What is this domain?
It's cramped. Hard to defend and easy to be trapped.
Mika didn't stop. She headed straight for the counter.
"Stay close," she said lightly. "It gets busy."
Yuăn obeyed, standing just behind her shoulder.
Her gaze lifted to the strange black boxes jutting from the ceiling.
What are those?
A chill went down her spine.
Someone's eyes are on me.
Then her eyes caught the mirrors.
Mirrors? For what purpose?
She turned her head.
That human behind that slab.
Their clothing is different. Maybe a form of position.
She noticed a rectangle on them.
Does that slate indicate their rank?
The human looked up and broke into a grin.
"Oh—hey, Dr. Masaki. Didn't expect to see you today."
Mika smiled back, already reaching into her bag. "Just dropping this off, Nick."
Nick's eyes flicked to the paper, then back to her face. "Doc, you're coming here? Don't tell me you're starting a new project and need the funds?"
Mika smiled, but it didn't reach her eyes. "Nick… don't forget. You owe me one."
Nick blinked.
"Sorry, Doc. Won't happen again." he quietly said as he pulled the papers close to him.
She's scary…
Mika turned slightly. "This is Yuăn."
Yuăn stepped out from behind her.
"Hello."
Nick cleared his throat, the grin returning—but smaller now.
"Right. Sorry about that. I'm Nick. I work the afternoon shifts here."
He glanced at Yuăn more carefully this time. Then looked down at the paper, then back up at her.
"Night shift?"
He shrugged. "It's usually quiet. Mostly stocking shelves and dealing with the occasional drunk."
Yuăn listened, then glanced around the store again.
"…Is it acceptable if I work lightly dressed? It is very hot here."
Silence.
Nick looked at Mika. She looked back at him.
"Doc… is she okay?"
"If you're asking mentally, I don't know. Physically? She's pristine."
Nick scratched the back of his neck, glancing once more at Yuăn.
"So… does she, uh—have experience with people?"
Mika exhaled through her nose. "She's quiet. Observant. Doesn't panic under pressure."
"That's not a no."
"It's a better yes than most applicants you get," Mika replied calmly.
Nick huffed a short laugh. "Fair."
He tapped the edge of the application. "Night shift's mostly muscle memory. Stocking, cleaning, watching the register. Cameras everywhere."
He glanced at Yuăn.
She glared back.
Does he want to die?
"What?"
Nick put his hands up. "Just checking your reaction. I'm starting to think we've got a fighter here."

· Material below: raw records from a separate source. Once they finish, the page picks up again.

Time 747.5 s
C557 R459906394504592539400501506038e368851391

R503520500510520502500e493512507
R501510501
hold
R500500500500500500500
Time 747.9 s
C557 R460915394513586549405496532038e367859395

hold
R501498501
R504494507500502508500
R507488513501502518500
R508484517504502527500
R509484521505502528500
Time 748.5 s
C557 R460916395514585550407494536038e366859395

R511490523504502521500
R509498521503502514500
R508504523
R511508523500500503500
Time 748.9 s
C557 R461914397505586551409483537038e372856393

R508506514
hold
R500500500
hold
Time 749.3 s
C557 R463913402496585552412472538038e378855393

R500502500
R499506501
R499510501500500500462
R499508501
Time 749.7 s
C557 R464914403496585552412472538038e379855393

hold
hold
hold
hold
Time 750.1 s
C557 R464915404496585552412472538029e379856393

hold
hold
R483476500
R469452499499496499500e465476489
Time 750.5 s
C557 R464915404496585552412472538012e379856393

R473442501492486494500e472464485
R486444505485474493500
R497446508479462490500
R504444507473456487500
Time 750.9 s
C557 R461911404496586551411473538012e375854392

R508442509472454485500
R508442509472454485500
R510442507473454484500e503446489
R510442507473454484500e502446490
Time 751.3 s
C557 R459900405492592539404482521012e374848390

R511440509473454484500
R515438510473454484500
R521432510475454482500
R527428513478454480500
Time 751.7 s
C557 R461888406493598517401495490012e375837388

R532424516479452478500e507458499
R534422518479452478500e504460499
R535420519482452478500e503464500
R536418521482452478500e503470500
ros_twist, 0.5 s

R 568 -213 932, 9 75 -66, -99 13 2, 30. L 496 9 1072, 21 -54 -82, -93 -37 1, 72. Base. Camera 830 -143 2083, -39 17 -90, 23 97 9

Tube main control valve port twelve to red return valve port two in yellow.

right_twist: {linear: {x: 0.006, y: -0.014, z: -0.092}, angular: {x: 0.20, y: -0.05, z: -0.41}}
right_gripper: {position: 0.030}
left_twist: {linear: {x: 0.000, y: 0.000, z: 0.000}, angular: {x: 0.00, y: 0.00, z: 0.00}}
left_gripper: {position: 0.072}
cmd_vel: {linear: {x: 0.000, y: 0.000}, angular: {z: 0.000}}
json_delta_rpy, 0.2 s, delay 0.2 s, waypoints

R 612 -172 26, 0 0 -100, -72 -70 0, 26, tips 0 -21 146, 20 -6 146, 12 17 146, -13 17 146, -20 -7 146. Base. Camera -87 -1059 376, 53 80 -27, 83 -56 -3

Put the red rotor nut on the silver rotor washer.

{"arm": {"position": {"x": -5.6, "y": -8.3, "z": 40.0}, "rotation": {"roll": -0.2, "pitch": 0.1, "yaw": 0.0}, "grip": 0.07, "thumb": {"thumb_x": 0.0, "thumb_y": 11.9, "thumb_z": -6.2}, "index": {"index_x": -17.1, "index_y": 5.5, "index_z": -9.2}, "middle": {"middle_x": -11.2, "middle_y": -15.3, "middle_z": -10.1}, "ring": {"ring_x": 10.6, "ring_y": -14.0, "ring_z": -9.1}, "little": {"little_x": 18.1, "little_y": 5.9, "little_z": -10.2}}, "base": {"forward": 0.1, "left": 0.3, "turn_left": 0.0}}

"What's wrong with that? No one here can beat me in a—"
"Fuyu."
Yuăn stopped.
He's lucky this human is here.
Mika smiled pleasantly at Nick. "She'll be fine."
Nick stared at Mika for a beat, then at Yuăn, as if reconsidering every choice that had led him here.
"…Right," he said slowly. "Okay."
He tapped the paper once. "No stealing. No fighting customers. If someone gets aggressive, you call for help. You don't engage."
Yuăn nodded once. "Understood."
Nick blinked. "…Huh."
Mika's mouth curved faintly. "See? Follows rules."
Footsteps approached from the back.
"Heads up," Nick muttered. "That'll be my manager."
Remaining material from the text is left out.